Ethernet inspector (Openflow 1.3)

You have to install ryu and hookswitch for this feature.

$ sudo pip install ryu hookswitch
$ sudo hookswitch-of13 ipc:///tmp/hookswitch-socket --tcp-ports=4242,4243,4244
$ sudo nmz inspectors ethernet -hookswitch ipc:///tmp/hookswitch-socket

Please also refer to doc/how-to-setup-env-full.md for this feature.

Java inspector (AspectJ, byteman)

To be documented

How to Contribute

We welcome your contribution to Namazu. Please feel free to send your pull requests on github!

$ git clone https://github.com/osrg/namazu.git
$ cd namazu
$ git checkout -b your-branch
$ ./build
$ your-editor foo.go
$ ./clean && ./build && go test -race ./...
$ git commit -a -s

Copyright

Released under Apache License 2.0.

Advanced Guide

Distributed execution

Basically please follow these examples: example/zk-found-2212.ryu, example/zk-found-2212.nfqhook

Step 1

Prepare config.toml for distributed execution. Example:

# executed in `nmz init`
init = "init.sh"

# executed in `nmz run`
run = "run.sh"

# executed in `nmz run` as the test oracle
validate = "validate.sh"

# executed in `nmz run` as the clean-up script
clean = "clean.sh"

# REST port for the communication.
# You can also set pbPort for ProtocolBuffers (Java inspector)
restPort = 10080

# of course you can also set explorePolicy here as well

Step 2

Create materials directory, and put *.sh into it.

Step 3

Run nmz init --force config.toml materials /tmp/x.

This command executes init.sh for initializing the workspace /tmp/x. init.sh can access the materials directory as ${NMZ_MATERIALS_DIR}.

Step 4

Run for f in $(seq 1 100);do nmz run /tmp/x; done.

This command starts the orchestrator, and executes run.sh, validate.sh, and clean.sh for testing the system (100 times).

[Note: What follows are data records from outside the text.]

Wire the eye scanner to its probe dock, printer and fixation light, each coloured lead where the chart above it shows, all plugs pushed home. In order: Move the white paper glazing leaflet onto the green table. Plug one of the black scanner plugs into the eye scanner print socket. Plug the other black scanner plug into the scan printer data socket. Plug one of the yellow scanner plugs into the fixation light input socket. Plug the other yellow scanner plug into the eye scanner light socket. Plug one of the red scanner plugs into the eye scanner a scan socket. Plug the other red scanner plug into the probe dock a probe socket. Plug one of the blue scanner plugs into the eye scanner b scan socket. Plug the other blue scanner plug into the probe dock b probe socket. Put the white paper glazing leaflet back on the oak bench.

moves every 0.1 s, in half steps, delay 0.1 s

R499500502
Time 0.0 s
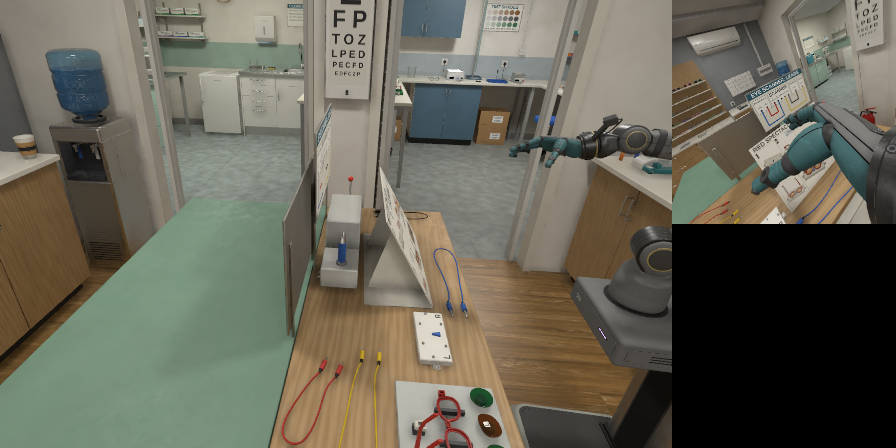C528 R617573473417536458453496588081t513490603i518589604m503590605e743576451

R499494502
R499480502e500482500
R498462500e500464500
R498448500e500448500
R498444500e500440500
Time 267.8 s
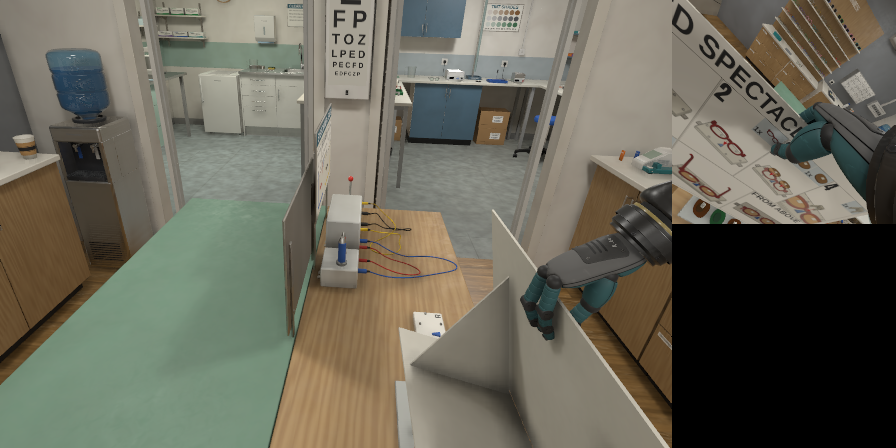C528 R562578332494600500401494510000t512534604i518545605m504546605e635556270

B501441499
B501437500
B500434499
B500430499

run.sh should invoke multiple Namazu inspectors: nmz inspectors <proc|fs|ethernet> -entity-id _some_unique_string -orchestrator-url http://127.0.0.1:10080/api/v3

*.sh can access the /tmp/x/{00000000, 00000001, 00000002, ..., 00000063} directory as ${NMZ_WORKING_DIR}, which is intended for putting test results and some relevant information. (Note: 0x63==99)

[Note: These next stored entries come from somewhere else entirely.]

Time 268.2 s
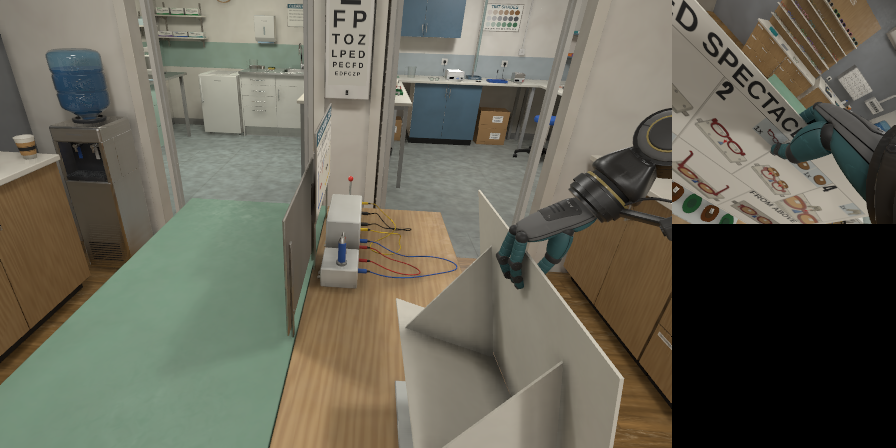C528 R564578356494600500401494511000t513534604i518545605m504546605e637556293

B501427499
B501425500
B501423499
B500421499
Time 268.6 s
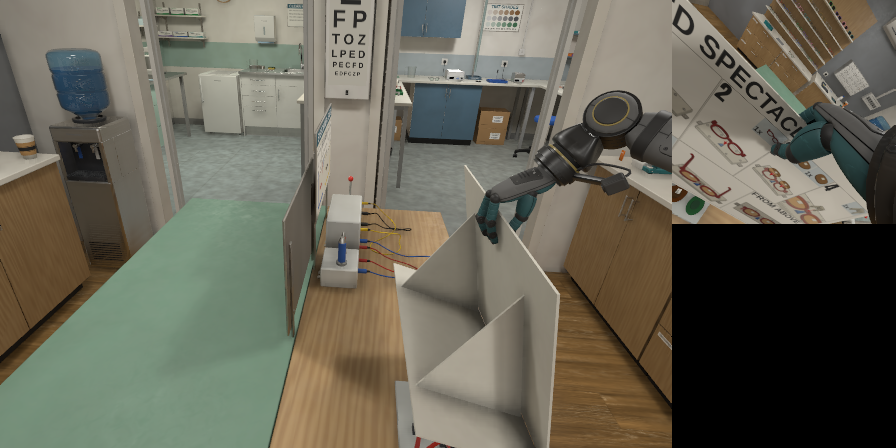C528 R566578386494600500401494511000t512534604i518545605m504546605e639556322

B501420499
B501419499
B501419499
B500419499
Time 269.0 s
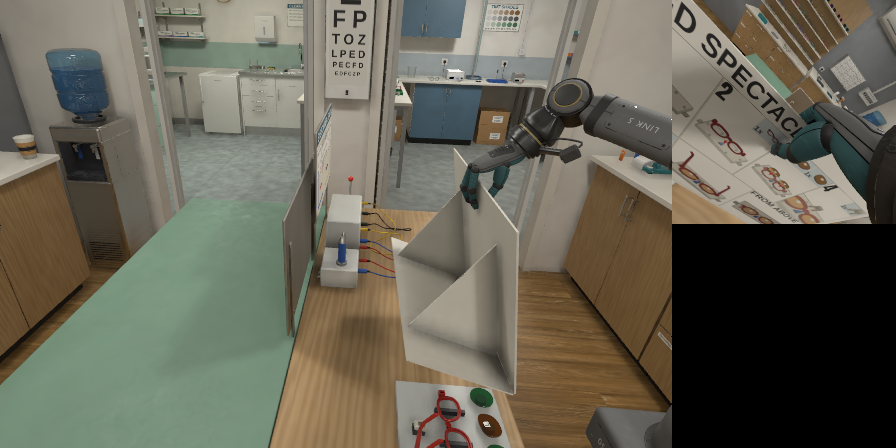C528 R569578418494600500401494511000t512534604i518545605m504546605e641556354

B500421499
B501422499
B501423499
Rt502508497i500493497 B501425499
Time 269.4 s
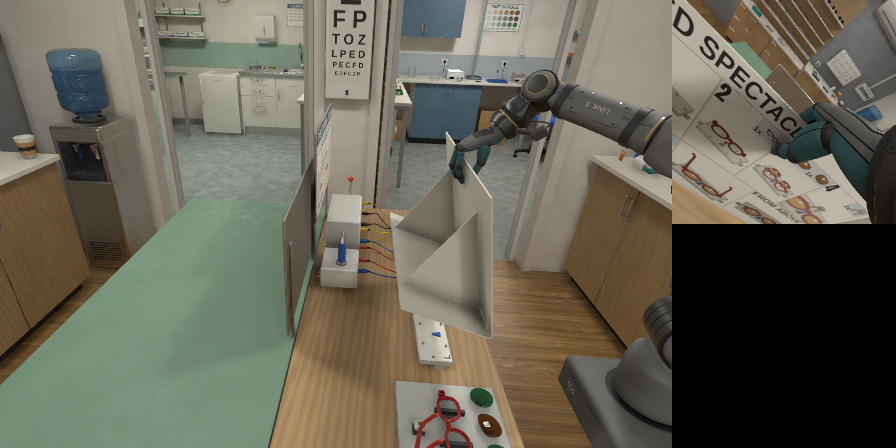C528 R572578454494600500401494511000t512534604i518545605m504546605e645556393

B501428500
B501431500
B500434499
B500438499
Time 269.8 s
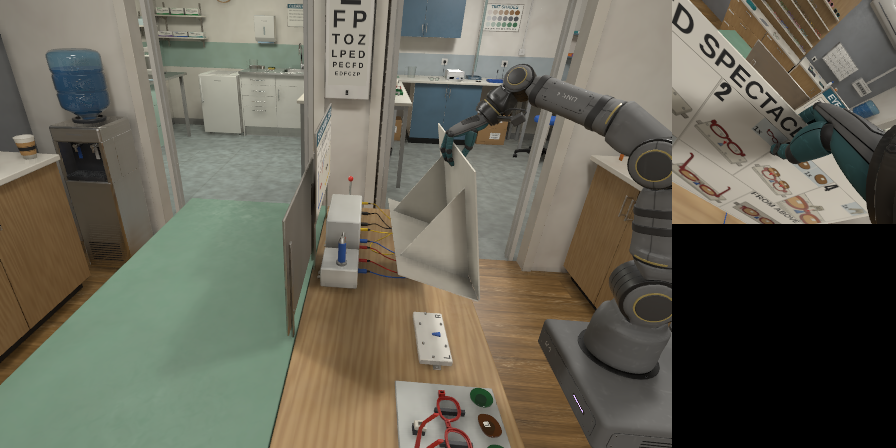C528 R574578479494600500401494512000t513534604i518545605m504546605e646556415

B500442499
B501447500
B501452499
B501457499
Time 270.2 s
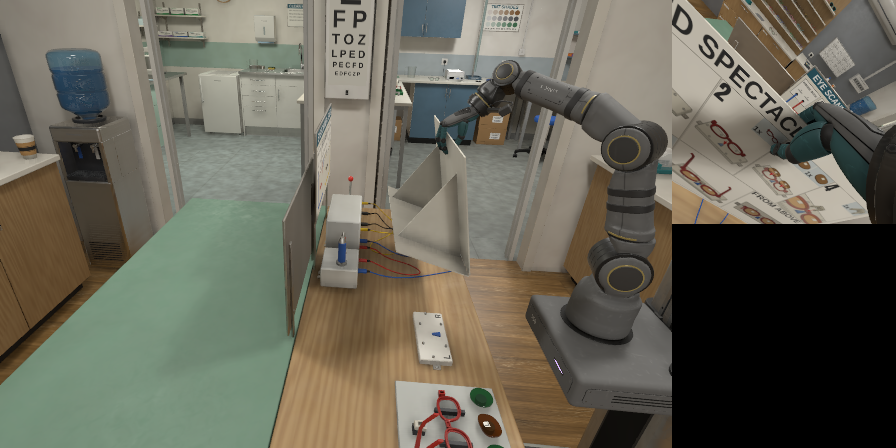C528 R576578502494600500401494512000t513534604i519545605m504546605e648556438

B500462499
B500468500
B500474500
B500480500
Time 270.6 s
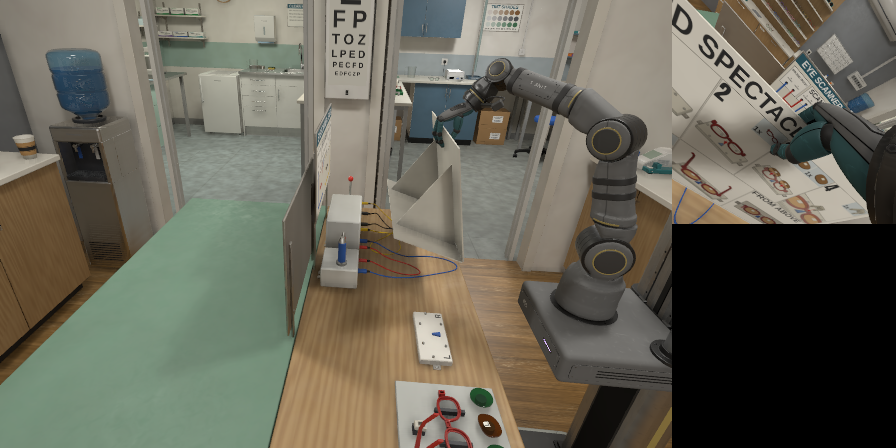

validate.sh should exit with zero for successful executions, and with non-zero status for failed executions.

clean.sh is an optional clean-up script for each of the execution.

Step 5

Run nmz summary /tmp/x for summarizing the result.

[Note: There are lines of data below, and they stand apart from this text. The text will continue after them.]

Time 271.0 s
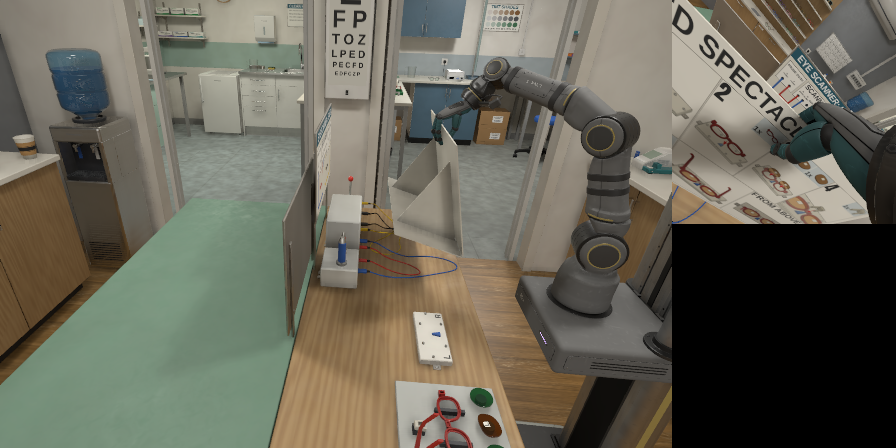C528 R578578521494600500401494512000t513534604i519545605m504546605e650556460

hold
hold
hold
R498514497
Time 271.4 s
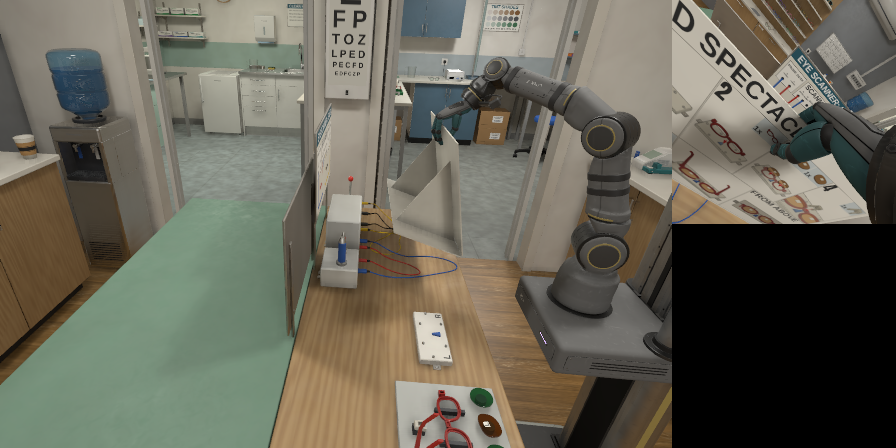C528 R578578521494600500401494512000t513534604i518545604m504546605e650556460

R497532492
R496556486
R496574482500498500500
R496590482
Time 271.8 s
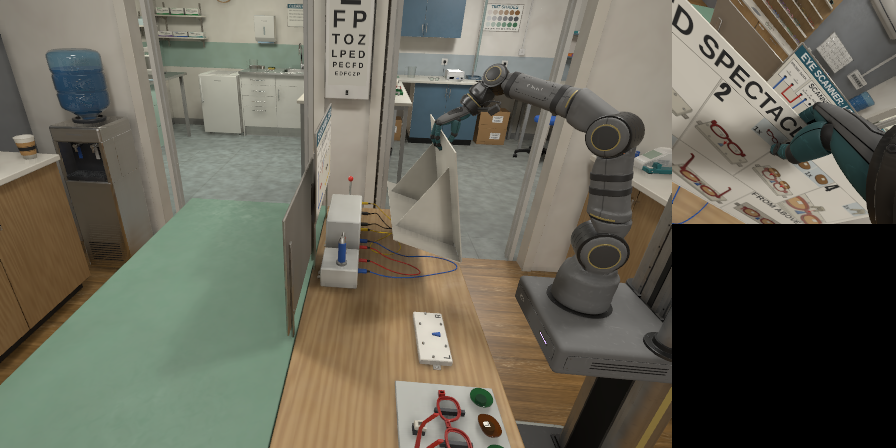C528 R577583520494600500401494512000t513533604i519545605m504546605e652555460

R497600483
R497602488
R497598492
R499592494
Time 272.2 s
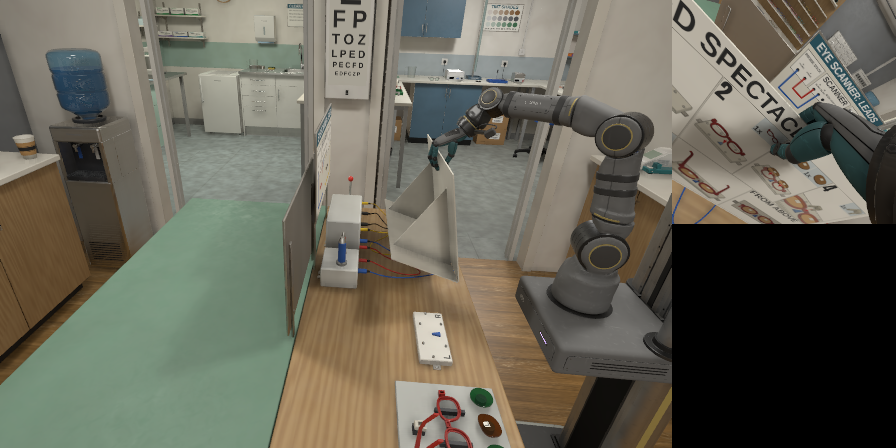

If you have JaCoCo coverage data, you can run java -jar bin/nmz-analyzer.jar --classes-path /somewhere/classes /tmp/x for counting execution patterns as in FOSDEM slide 18.

doc/img/exec-pattern.png

API for your own exploration policy

// implements nmz/explorepolicy/ExplorePolicy interface
type MyPolicy struct {
	actionCh chan Action
}

func (p *MyPolicy) ActionChan() chan Action {
	return p.actionCh
}

func (p *MyPolicy) QueueEvent(event Event) {
	// Possible events:
	//  - JavaFunctionEvent (byteman)
	//  - PacketEvent (Netfilter, Openflow)
	//  - FilesystemEvent (FUSE)
	//  - ProcSetEvent (Linux procfs)
	//  - LogEvent (syslog)
	fmt.Printf("Event: %s\n", event)
	// You can also inject fault actions
	//  - PacketFaultAction
	//  - FilesystemFaultAction
	//  - ProcSetSchedAction
	//  - ShellAction
	action, err := event.DefaultAction()
	if err != nil {
		panic(err)
	}
	// send in a goroutine so as to make the function non-blocking.
	// (Note that nmz/util/queue/TimeBoundedQueue provides
	// better semantics and determinism, this is just an example.)
	go func() {
		fmt.Printf("Action ready: %s\n", action)
		p.actionCh <- action
		fmt.Printf("Action passed: %s\n", action)
	}()
}

func NewMyPolicy() ExplorePolicy {
	return &MyPolicy{actionCh: make(chan Action)}
}

func main(){
	RegisterPolicy("mypolicy", NewMyPolicy)
	os.Exit(CLIMain(os.Args))
}

Please refer to example/template for further information.

Semi-deterministic replay

If an event structure has replay_hint hash string (that does not contain time-dependent/random things), you can semi-deterministically replay a scenario using time.Duration(hash(seed,replay_hint) % maxInterval). No record is required for replaying.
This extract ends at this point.